Elle permet aussi d’aborder le PIB sous une approche différente lui donnant un aspect plus palpable, un peu plus d’épaisseur. Surtout, partant de cette formule on peut analyser comment physiquement a été « fabriqué » le PIB. Pour cela on va recourir aux différentes « intensités » qui découlent de la formule.

Les intensités du PIB

Une intensité permet de mesurer quelle quantité d’une composante d’un ensemble a été utilisée pour obtenir une unité de l’ensemble. Elle est le résultat du rapport entre la composante et l’ensemble La plus connue est l’intensité énergétique qui permet de savoir quelle quantité d’énergie a été consommée pour produire une unité monétaire de PIB. Elle est égale au rapport de l’énergie totale consommée sur le PIB.

De la composition du PIB telle qu’abordée dans la formule on peut tirer quatre intensités :

L’intensité matérielle correspondant au poids de matière utilisé pour obtenir 1€ de PIB. im = RM/PIB

L’intensité laborieuse correspondant au temps de travail (socialisé) nécessaire pour produire 1€ de PIB

il =L/PIB

L’intensité énergétique correspondant à la quantité d’énergie consommée pour produire 1€ de PIB

ie =E/PIB

L’intensité nocive correspondant au poids de substances nocives émises pour obtenir 1€ de PIB

in = N/PIB

 

 

 

Si l’on calcule les différentes intensités pour l’année 2018 en France on obtient :

Intensité matérielle (im) : 0.4154 kg/€

Intensité laborieuse (il) : 1mn 03s/€

Intensité énergétique (ie) : 0.6909 kWh/ €

Intensité nocive (in) : 0.1747 kg/ €

 

Au vu de ces données on peut ainsi dire qu’en 2018, chaque euro de production pour satisfaire les besoins, a nécessité : 415 g de matières, 1mn 03s de travail socialisé, 691 Wh d’énergie et l’émission de 175 g de nocivités.

 

L’utilisation de ces différentes intensités revêt plusieurs intérêts :

 

Elle permet pour chacun de mieux appréhender la réalité physique des moyens mis en œuvre pour satisfaire ses besoins. Elle permet aussi de faire des comparaisons entre différents niveaux de revenu. Afin de déterminer par exemple en ces temps de tension énergétique et climatique et d’appel à plus de « sobriété » sur quelle catégorie de population doivent porter les efforts.

 

Ainsi si on prend l’année 2018

selon l’INSEE le niveau de vie moyen par personne pour les 10% les plus pauvres était de 8580€ alors que celui des plus riches était de 61080€.

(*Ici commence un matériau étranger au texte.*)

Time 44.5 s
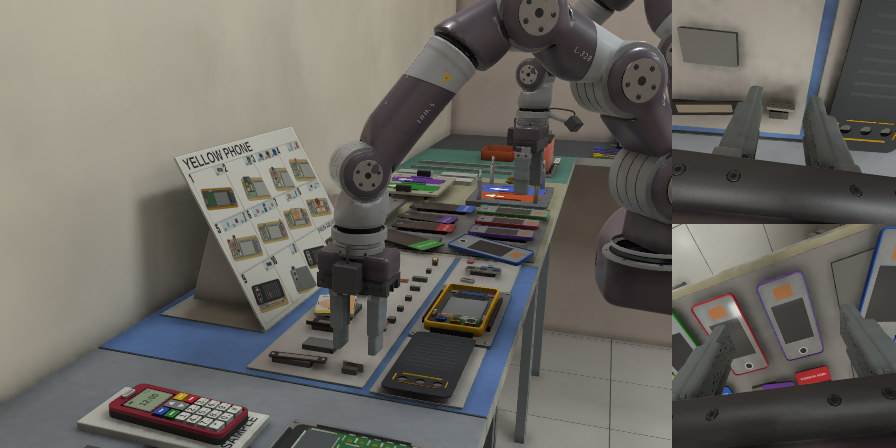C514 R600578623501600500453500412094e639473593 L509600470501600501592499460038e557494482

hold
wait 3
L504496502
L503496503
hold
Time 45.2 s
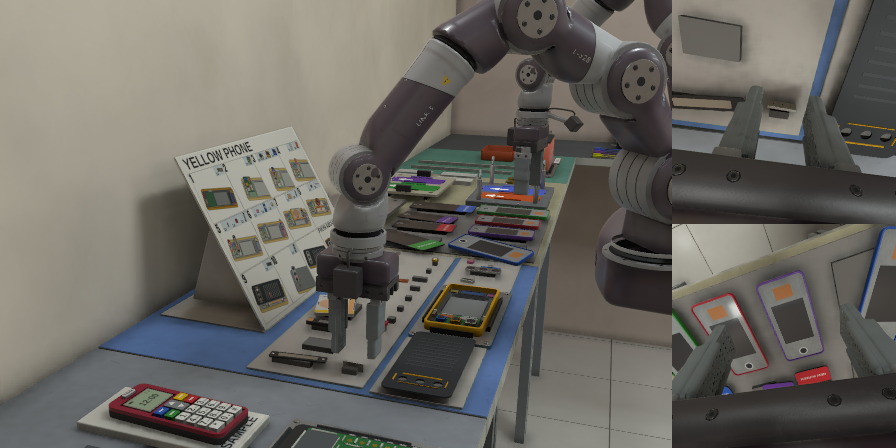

Si on corrige ce niveau de vie de la propension à consommer (la part qui n’est pas épargnée) soit 97.8% pour les plus pauvres et 71.6% pour les plus riches on obtient une consommation annuelle de 8394€ pour les 10% les plus faibles et de 43752€ pour les 10% les mieux lotis.

Si l’on multiplie cette consommation annuelle par l’intensité énergétique (qui correspond à l’énergie dépensée par €uro consommé) et l’intensité nocive (qui correspond à la pollution générée par €uro consommé) on peut dire qu’une personne faisant partie des 10% les plus pauvres consomme 5800kWh et émet 1466kg eq CO2  alors qu’une personne faisant partie des 10% les plus riches a consommé 30228 kWh et émis 7643kg eq CO2

 

 

Les intensités peuvent être aussi utilisées pour la planification de l’activité économique. Elles permettent de mesurer les différents impacts sur les matières, le travail, l’énergie et la pollution qu’aurait une estimation ou prévision d’un niveau de  PIB.

 

Elles rendent aussi possible les comparaisons entre différentes années pour un même pays ou entre plusieurs pays.